Background: Thyroid nodules are an extremely common entity, and surgery is considered the ultimate diagnostic strategy in those with unclear malignant potential. Unfortunately, strategies aiming to predict the risk of malignancy have inadequate specificity. Our group recently found that the microenvironment of thyroid cancer is characterized by an enhanced immune invasion and activated immune response mediated by double-negative T lymphocytes (DN T) (CD3+CD4-CD8-), which are believed to enable or promote tumorigenesis. In the present work, we try to use the DN T cells' proportion in thyroid fine-needle aspiration (FNA) material as a predictor of the risk of malignancy. Methods: We recruited 127 patients and obtained ultrasound-guided FNA samples from subjects with cytology-positive or suspicious for malignancy and from those with benign nodular goiter associated with compressive symptoms (such as dysphagia, shortness of breath, or hoarseness), Hashimoto thyroiditis, and Graves' disease. Out of 127, we investigated 46 FNA samples of patients who underwent total thyroidectomy and for which postoperative histological diagnosis by the academic pathologists was available. We specifically measured the number of cells expressing CD3+CD4-CD8- (DN T) as a function of total CD3+ cells in FNA samples using flow cytometry.

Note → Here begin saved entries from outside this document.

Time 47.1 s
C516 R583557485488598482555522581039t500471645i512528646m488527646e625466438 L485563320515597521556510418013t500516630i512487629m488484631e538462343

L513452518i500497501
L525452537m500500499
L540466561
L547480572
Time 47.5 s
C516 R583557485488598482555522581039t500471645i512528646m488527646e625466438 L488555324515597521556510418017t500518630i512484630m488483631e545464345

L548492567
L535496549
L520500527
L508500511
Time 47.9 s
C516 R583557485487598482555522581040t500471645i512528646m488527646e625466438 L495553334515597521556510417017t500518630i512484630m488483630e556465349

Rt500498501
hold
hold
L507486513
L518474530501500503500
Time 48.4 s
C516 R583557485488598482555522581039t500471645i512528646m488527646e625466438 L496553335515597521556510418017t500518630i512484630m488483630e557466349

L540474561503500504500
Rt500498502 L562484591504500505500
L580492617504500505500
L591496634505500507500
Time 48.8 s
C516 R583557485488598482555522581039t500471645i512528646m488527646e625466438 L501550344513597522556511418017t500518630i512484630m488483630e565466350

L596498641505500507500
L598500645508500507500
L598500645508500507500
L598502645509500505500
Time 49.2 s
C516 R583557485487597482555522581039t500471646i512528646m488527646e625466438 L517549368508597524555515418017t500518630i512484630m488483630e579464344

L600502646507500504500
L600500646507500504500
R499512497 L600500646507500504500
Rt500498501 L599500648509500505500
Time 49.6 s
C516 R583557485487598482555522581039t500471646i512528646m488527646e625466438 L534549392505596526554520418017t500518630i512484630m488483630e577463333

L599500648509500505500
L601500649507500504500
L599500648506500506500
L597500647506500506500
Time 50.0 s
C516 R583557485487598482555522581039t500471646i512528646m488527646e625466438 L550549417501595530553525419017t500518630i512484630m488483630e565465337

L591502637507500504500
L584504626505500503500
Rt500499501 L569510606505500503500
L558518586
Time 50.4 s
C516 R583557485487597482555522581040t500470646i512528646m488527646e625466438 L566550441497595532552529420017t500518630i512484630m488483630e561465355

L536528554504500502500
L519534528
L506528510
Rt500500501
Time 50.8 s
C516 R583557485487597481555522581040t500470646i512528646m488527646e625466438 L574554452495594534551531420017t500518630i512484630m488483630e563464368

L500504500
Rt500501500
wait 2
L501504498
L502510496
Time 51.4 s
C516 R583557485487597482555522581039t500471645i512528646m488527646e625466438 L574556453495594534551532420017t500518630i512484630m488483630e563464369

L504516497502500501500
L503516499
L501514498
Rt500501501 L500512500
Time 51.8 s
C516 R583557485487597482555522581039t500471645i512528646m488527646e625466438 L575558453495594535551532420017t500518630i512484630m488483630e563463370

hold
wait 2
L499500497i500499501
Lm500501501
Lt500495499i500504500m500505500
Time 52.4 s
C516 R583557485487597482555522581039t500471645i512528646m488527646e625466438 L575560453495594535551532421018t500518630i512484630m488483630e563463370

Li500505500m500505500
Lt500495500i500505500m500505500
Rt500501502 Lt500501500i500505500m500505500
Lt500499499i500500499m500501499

We correlated their FNA DN T-cell proportions with the pathological findings. Results: The DN T cells were significantly more abundant in lymphocytic infiltrates of thyroid cancer cases compared to benign nodule controls (p < 0.0001). When the DN T-cell population exceeded a threshold of 9.14%, of total CD3+ cells, the negative likelihood ratio of being cancer-free was 0.034 (96.6% sensitivity, 95% CI, 0.915-1.000, p < 0.0001). DN T cells at <9.14% were not found in any subject with benign disease (specificity 100%). The high specificity of the test is promising, since it abolishes a false-positive diagnosis and in turn unnecessary surgical procedures. Conclusion: The present study proposes DN T cells' proportion as a preoperative diagnostic signature for thyroid cancer that with integration of RNA transcriptomics can provide a simplified technology based on the PCR assay for the ease of operation.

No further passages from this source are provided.